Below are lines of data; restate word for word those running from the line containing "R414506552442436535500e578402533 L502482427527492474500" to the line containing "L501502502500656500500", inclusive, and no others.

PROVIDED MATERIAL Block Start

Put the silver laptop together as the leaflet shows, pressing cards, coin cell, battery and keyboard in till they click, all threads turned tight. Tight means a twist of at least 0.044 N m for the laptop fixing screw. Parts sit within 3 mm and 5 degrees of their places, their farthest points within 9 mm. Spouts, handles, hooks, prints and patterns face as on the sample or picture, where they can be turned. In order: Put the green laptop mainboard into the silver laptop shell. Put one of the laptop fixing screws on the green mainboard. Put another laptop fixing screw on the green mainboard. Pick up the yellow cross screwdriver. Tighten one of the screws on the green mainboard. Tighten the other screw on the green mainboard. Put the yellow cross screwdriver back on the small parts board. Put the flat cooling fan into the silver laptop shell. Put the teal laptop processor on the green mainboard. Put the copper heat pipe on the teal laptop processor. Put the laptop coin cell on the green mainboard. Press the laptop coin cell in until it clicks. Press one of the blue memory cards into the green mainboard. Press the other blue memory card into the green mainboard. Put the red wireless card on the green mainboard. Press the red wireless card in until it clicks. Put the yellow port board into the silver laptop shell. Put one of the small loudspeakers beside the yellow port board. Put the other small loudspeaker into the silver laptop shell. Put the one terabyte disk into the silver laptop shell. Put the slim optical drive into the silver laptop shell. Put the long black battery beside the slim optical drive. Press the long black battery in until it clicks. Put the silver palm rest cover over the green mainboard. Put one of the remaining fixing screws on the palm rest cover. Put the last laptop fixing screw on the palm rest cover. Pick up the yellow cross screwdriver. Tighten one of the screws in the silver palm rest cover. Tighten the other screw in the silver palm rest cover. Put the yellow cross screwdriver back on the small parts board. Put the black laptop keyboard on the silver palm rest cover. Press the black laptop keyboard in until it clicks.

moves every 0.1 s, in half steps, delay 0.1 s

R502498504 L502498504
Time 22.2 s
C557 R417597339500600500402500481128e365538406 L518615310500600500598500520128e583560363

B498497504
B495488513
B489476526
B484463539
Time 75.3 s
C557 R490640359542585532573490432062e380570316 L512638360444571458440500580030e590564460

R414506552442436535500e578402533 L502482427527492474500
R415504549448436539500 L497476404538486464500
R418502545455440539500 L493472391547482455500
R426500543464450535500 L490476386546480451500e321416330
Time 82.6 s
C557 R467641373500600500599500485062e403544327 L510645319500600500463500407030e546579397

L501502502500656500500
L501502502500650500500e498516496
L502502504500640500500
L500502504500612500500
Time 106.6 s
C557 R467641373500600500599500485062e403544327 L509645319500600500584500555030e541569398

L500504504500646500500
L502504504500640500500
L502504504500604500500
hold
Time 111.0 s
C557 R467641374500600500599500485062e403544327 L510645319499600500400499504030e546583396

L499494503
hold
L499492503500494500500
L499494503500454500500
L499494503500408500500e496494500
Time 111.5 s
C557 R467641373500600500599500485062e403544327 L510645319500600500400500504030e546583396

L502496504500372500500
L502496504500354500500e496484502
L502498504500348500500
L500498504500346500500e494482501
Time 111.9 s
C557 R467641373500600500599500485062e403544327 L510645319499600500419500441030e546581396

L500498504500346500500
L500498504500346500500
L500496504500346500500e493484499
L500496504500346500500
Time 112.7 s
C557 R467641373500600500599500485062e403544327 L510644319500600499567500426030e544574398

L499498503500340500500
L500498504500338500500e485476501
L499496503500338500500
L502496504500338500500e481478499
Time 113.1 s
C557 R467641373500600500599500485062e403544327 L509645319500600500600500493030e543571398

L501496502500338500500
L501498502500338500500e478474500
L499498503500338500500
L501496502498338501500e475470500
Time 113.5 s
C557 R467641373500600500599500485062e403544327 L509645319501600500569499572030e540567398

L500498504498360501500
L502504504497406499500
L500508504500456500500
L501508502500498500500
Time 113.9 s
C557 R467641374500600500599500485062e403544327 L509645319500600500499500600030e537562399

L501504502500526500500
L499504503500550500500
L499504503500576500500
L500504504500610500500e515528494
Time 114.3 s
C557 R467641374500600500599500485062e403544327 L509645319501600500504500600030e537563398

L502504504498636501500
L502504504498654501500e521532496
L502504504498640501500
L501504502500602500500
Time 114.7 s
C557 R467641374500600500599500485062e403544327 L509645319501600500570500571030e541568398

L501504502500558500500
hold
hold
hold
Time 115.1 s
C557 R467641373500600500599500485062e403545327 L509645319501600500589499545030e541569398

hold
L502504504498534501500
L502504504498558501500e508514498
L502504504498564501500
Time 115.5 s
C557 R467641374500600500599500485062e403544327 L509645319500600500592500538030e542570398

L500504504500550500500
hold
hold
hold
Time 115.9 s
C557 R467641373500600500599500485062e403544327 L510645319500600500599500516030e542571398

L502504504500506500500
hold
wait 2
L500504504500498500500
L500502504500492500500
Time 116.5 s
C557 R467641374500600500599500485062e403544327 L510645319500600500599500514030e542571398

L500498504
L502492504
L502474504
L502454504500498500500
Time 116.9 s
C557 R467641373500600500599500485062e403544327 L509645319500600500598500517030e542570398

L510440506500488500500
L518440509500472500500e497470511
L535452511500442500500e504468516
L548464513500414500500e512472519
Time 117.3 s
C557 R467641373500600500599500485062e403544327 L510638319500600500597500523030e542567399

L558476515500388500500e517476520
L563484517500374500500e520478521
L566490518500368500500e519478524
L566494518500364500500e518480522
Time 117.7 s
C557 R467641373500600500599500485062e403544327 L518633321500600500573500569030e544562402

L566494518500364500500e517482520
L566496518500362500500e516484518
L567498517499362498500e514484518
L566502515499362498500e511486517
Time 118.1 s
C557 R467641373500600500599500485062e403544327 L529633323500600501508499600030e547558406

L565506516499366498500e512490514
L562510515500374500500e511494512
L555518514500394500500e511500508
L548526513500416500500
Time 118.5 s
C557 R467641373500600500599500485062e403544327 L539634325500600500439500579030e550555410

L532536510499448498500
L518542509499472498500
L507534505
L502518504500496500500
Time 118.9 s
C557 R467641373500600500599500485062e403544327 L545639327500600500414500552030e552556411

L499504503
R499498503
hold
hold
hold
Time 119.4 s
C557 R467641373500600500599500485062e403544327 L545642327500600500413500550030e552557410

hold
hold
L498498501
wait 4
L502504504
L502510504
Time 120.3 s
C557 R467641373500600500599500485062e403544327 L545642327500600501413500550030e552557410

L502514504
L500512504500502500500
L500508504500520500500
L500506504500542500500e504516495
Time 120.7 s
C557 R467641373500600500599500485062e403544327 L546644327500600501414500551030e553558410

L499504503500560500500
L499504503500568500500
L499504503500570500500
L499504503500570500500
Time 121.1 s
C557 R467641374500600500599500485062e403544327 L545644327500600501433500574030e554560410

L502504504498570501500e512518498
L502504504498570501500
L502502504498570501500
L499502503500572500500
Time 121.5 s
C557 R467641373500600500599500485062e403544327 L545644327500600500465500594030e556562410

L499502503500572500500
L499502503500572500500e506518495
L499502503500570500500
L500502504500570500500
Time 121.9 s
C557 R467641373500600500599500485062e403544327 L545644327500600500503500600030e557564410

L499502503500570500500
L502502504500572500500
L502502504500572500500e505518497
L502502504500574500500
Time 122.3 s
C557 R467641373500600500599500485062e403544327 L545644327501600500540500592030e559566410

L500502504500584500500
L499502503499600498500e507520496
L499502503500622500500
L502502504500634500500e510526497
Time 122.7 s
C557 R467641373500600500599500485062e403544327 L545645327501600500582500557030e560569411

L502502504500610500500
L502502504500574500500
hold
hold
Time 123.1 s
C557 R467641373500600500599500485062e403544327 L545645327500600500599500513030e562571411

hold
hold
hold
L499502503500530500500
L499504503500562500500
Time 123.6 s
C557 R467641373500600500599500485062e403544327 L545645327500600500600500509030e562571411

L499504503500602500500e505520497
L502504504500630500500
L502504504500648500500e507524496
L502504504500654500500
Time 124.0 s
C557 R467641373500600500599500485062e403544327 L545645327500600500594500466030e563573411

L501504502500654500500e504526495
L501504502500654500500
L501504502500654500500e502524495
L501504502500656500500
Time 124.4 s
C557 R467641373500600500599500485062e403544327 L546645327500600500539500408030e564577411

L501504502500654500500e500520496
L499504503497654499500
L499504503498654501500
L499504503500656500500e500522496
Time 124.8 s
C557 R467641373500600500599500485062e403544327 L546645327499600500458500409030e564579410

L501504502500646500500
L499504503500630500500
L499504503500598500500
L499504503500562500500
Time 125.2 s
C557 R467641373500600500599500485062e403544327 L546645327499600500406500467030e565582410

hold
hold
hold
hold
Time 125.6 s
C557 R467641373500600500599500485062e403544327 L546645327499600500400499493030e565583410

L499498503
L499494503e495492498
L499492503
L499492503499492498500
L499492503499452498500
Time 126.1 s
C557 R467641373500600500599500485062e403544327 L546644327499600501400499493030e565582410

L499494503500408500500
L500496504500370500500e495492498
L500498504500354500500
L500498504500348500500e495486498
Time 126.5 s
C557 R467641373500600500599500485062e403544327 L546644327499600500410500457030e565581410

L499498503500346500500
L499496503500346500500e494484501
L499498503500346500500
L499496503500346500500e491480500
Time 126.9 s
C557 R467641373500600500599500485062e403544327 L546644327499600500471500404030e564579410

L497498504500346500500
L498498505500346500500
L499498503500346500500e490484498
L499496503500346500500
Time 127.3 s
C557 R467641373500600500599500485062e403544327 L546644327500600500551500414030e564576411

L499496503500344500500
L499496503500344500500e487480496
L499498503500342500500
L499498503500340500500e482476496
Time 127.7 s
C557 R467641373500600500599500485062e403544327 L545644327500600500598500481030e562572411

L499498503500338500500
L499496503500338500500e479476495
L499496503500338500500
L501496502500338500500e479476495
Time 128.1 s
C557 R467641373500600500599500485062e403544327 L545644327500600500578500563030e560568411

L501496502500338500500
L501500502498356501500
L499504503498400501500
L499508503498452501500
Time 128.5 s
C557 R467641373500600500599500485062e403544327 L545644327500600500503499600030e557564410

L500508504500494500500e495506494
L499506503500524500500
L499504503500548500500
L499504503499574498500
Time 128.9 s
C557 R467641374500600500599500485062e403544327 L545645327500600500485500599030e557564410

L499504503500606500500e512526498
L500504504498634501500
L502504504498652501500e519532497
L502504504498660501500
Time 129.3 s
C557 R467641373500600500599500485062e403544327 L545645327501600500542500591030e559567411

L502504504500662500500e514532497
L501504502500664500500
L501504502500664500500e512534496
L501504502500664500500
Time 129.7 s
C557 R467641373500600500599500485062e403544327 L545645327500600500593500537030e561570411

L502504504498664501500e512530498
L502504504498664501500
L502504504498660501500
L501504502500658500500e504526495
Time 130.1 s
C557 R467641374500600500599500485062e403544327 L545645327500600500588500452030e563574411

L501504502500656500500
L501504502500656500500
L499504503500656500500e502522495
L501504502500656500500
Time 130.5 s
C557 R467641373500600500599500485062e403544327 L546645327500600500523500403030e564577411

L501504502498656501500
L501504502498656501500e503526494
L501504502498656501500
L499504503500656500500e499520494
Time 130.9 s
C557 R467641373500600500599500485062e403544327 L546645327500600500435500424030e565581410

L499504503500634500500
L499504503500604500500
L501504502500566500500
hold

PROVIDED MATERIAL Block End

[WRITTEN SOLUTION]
R414506552442436535500e578402533 L502482427527492474500
R415504549448436539500 L497476404538486464500
R418502545455440539500 L493472391547482455500
R426500543464450535500 L490476386546480451500e321416330
Time 82.6 s
C557 R467641373500600500599500485062e403544327 L510645319500600500463500407030e546579397

L501502502500656500500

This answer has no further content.